I think solution 0 (or, exactly equivalently, solution 4) will be the fastest. Remember that Haskell is lazy, so map will not have to construct the whole list before and is applied. A good way to build intuition about this is to play with infinity. So for example:

ghci> and $ map (< 1000) [1..]
False

This asks whether all numbers are less than 1,000. If map constructed the entire list before and were applied, then this question could never be answered. The expression will still answer quickly even if you give the list a very large right endpoint (that is, Haskell is not doing any "magic" depending on whether a list is infinite).

To start my example, let's use these definitions:

and [] = True
and (x:xs) = x && and xs

map f [] = []
map f (x:xs) = f x : map f xs

True && x = x
False && x = False

Here is the evaluation order for allTheSame [7,7,7,7,8,7,7,7]. There will be extra sharing that is too much of a pain to write down. I will also evaluate the head expression earlier than it would be for conciseness (it would have been evaluated anyway, so it's hardly different).

allTheSame [7,7,7,7,8,7,7,7]
allTheSame (7:7:7:7:8:7:7:7:[])
and $ map (== head (7:7:7:7:8:7:7:7:[])) (tail (7:7:7:7:8:7:7:7:[]))
and $ map (== 7)  (tail (7:7:7:7:8:7:7:7:[]))
and $ map (== 7)          (7:7:7:8:7:7:7:[])
and $ (== 7) 7 : map (== 7) (7:7:8:7:7:7:[])
(== 7) 7 && and (map (== 7) (7:7:8:7:7:7:[]))
True     && and (map (== 7) (7:7:8:7:7:7:[]))
            and (map (== 7) (7:7:8:7:7:7:[]))
(== 7) 7 && and (map (== 7)   (7:8:7:7:7:[]))
True     && and (map (== 7)   (7:8:7:7:7:[]))
            and (map (== 7)   (7:8:7:7:7:[]))
(== 7) 7 && and (map (== 7)     (8:7:7:7:[]))
True     && and (map (== 7)     (8:7:7:7:[]))
            and (map (== 7)     (8:7:7:7:[]))
(== 7) 8 && and (map (== 7)       (7:7:7:[]))
False    && and (map (== 7)       (7:7:7:[]))
False

See how we didn't even have to check the last 3 7's?
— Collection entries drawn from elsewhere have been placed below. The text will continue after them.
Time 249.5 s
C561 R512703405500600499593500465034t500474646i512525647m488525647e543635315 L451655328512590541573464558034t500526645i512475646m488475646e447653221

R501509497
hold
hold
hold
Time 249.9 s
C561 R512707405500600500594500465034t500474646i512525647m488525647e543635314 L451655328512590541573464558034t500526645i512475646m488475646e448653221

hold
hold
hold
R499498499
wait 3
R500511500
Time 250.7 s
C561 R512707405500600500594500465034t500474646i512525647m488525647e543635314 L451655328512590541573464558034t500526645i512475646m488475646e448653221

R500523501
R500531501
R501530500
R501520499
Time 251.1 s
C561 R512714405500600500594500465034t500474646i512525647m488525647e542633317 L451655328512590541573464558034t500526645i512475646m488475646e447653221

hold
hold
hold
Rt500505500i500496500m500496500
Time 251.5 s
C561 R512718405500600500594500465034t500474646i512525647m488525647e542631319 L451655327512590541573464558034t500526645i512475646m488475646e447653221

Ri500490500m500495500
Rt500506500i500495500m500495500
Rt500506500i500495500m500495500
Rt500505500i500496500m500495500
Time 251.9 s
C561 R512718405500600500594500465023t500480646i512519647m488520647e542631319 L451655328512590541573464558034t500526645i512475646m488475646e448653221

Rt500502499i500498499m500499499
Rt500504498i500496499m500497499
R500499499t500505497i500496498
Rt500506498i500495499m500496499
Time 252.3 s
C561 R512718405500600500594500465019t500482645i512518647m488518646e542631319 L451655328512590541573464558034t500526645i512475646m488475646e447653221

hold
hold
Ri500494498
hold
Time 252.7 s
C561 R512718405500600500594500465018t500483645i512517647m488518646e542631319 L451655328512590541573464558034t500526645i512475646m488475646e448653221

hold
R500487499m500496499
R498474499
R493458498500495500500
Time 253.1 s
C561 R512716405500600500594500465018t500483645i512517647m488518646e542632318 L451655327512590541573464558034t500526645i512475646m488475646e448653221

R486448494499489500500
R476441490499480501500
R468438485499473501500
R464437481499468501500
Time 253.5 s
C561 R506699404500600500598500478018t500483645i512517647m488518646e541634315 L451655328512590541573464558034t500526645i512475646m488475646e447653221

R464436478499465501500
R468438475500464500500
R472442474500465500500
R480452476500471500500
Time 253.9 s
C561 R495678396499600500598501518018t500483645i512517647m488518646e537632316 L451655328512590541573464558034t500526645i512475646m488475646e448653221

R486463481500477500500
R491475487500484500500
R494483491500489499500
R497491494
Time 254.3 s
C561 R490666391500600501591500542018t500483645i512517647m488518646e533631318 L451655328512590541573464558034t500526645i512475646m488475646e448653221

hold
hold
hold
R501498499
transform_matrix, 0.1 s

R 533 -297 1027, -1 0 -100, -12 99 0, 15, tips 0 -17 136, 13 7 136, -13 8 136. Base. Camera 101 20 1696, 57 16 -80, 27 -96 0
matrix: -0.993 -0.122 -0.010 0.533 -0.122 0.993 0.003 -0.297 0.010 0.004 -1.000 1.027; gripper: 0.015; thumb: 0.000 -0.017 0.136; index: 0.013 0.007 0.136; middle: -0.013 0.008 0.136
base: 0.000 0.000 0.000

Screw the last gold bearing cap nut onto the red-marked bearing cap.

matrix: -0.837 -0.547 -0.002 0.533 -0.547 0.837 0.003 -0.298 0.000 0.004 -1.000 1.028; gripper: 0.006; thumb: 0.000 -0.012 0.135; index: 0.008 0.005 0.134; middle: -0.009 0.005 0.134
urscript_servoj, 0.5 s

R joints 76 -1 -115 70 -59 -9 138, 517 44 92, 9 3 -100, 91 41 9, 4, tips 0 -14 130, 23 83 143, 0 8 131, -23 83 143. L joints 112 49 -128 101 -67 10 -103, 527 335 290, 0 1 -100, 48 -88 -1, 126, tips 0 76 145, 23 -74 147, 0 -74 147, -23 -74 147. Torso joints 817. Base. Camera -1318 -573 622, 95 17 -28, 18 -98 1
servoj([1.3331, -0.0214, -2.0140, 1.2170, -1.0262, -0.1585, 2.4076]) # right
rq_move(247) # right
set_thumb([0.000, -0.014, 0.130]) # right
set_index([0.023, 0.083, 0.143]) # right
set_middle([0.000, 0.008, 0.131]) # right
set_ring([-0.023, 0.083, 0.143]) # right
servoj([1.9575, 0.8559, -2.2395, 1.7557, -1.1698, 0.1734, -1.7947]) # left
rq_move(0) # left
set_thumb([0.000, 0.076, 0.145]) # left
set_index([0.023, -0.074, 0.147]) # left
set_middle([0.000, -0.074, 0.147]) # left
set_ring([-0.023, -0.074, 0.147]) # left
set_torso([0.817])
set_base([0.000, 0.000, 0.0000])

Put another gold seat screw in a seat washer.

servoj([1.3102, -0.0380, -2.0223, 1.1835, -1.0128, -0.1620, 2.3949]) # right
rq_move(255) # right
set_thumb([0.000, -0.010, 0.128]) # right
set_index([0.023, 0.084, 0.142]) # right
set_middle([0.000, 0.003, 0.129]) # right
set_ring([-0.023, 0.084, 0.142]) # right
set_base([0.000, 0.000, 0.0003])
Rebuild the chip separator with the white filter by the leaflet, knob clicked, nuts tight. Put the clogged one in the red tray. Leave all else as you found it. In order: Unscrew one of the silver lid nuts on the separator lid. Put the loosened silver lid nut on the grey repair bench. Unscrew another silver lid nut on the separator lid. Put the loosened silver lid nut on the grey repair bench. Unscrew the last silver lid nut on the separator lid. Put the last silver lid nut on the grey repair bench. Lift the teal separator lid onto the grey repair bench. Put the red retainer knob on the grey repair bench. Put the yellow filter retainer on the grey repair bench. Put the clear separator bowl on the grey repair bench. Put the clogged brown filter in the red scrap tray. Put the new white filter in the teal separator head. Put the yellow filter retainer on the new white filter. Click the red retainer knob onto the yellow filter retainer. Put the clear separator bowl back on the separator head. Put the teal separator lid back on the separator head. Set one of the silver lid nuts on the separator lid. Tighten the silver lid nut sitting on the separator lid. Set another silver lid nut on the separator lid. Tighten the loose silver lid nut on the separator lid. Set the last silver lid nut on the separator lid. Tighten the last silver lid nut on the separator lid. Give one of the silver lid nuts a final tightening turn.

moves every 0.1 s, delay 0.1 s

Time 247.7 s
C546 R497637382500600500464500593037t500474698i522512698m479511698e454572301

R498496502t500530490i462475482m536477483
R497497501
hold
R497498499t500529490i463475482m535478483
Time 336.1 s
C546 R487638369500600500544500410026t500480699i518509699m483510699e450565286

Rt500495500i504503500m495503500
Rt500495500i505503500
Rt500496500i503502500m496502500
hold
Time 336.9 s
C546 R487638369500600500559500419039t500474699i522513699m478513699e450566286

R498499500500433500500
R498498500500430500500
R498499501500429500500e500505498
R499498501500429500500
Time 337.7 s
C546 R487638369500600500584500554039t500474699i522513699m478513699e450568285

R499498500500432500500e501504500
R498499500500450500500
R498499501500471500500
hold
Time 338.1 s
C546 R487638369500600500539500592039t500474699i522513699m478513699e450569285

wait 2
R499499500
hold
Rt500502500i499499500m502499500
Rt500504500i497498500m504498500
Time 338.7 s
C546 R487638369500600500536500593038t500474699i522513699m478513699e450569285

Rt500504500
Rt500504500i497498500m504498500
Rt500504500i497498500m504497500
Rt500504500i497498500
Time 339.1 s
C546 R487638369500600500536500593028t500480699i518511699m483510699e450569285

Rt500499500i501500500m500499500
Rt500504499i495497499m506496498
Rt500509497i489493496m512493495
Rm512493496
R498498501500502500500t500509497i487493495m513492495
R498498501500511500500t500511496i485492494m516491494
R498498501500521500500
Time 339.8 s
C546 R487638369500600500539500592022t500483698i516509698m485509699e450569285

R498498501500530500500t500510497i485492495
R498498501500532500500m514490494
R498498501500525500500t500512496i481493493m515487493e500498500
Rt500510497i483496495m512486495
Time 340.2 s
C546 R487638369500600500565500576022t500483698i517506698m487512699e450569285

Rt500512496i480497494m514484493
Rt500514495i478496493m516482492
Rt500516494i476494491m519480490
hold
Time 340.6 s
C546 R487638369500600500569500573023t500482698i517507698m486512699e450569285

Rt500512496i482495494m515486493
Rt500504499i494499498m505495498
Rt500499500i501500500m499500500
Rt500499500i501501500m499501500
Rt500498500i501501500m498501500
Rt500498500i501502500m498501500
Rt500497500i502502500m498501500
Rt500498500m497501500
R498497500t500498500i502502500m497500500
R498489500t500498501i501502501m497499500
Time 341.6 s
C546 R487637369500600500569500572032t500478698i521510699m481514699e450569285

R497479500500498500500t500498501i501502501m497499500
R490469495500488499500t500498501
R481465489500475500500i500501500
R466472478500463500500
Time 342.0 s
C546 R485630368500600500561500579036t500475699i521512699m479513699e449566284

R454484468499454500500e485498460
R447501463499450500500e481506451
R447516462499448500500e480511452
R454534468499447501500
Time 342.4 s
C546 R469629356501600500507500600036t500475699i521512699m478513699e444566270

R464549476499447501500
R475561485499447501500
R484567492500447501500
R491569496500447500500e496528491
This is lazy evaluation making a list work more like a loop. All your other solutions use expensive functions like length (which have to walk all the way to the end of the list to give an answer), so they will be less efficient and also they will not work on infinite lists. Working on infinite lists and being efficient often go together in Haskell.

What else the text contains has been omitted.